Hi, I use Ventoy to boot into latest Linux Mint 19.3. It boots just fine, but installation always fails at mounting /dev/sdb2 to /boot/efi.
Any clue how to solve it?
My bad, I was wrong when setup the bios. I should disable uefi boot because I dualboot with Win10. All is good now.
It works very well on my newer PC. It doesn’t work at all on 2 older PCs. Still I like it very much.
I just updated my usb drive from 1.0.06 version to 1.0.12. I noticed it didn’t work with Secure Boot enabled back when I first used it. So far, pretty good.
Can someone explain this ?
“When you realize that it puts the ISO images on the drive and does not extract them, it becomes interesting.”

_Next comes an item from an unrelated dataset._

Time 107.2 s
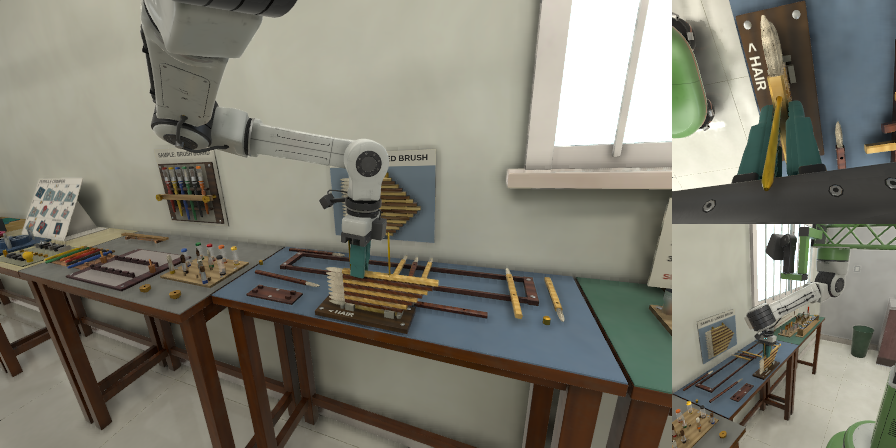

What does extracting mean ?
Means you don’t need to copy content of the iso(unlike some tools). Directly copy iso files(more than 1 iso if you want) to the USB partition and use it on boot.

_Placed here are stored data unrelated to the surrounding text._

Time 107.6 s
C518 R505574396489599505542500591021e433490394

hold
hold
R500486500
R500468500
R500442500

In Rufus, YUMI, and Universal USB Installer, the iso file must be extracted/unzipped first before it can be a bootable one in the flashdisk.
So you unzip it first, and then copy it on the USB key with Rufus (for instance) ?
No. Rufus does the extracting/copying.
Ventus does not need to extract and copy the individual files inside. It copies the single ISO and uses it.
So what would the practical advantage be ? Extracting takes a long time ?
Extracted files are much larger and take up more room on the USB flashdrive
I use this and YUMI.
I’m a complete fan of ventoy…..I always wanted a multi-boot platform where you don’t have to extract the iso file like in yumi which I’d been using…enter ventoy……..sure, the earlier versions had some loose screws but the developer keeps tightening them with each new version…..big ups to him
Allinone usb boot is another UEFI-compliant tool that works great for me!
But just like Ventoy, it may not work for every computer.
AIOboot was just OK for me. The documentation is very unclear and he’s terrible about answering questions on the website. There is no option to format the drive to UEFI/GPT when installing, and it is not clear what partitions you are supposed to create if you do it manually. In addition, I didn’t see any clear way to add ISO’s without extracting them. It just required more work than I was hoping for (but less than E2B, I admit.) It is also not as feature-rich as E2B or Ventoy.
For me, Ventoy is much much easier and more flexible.
I’ve used both Yumi and Rufus before, don’t remember which last, but this looks to simplify things a lot. Will have to check it out.
The Ventoy software does not work on Windows XP Professional with Service Pack 3 (tested various versions).
I just ran into this myself.. trying to use the latest Ventoy download via an old Dell Vostro core2 duo Win XP Pro 32 and new USB flash drive to install Win10 Pro English onto a new 10th gen laptop that has preinstalled Chinese version of Win 10. Any suggestions? Rufus or.. ?
He has a live ISO , so burn that ISO to a USB with Rufus or Etcher (or whatever) boot it and create your Ventoy USB (that be used with multi ISOs over and over.)
Ventoy is a game changer, a revolution for many users dealing with ISO files (windows, linux, etc.).
Using Rufus before (which is a very good tool already), I was frustrated by the fact that you need to install the content of the ISO file on the USB drive. This was so slooooww, especially with big ISOs such as Windows. And only one OS was accessible from the drive.
With ventoy, I just install the program, which format the USB drive in 2 partitions, then I can drag’n drop as many ISOs as I want in the second partition. Benefits: I can test several linux distros (including maintenance or repair or antivirus ISOs) AND install Win10 from its ISOs in different flavours, using just ONE SINGLE USB drive (and not as many as many ISOs with previous solutions).
Ventoy is a time AND money saver !
[Using Rufus before (which is a very good tool already), I was frustrated by the fact that you need to
install the content of the ISO file on the USB drive.]
I’m really confused by your statement. If the ISO file isn’t installed on the USB, how are you going to run the ISO, Cloud network support?
Of course the .iso file eg. Windows OS iso needs to be on the USB if you want to install Windows via USB.